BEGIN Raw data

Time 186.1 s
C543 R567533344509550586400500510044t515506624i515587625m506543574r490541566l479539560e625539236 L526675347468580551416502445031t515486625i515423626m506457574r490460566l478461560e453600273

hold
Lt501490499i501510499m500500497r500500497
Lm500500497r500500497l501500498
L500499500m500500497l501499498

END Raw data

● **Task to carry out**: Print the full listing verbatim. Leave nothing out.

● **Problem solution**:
Time 186.1 s
C543 R567533344509550586400500510044t515506624i515587625m506543574r490541566l479539560e625539236 L526675347468580551416502445031t515486625i515423626m506457574r490460566l478461560e453600273

hold
Lt501490499i501510499m500500497r500500497
Lm500500497r500500497l501500498
L500499500m500500497l501499498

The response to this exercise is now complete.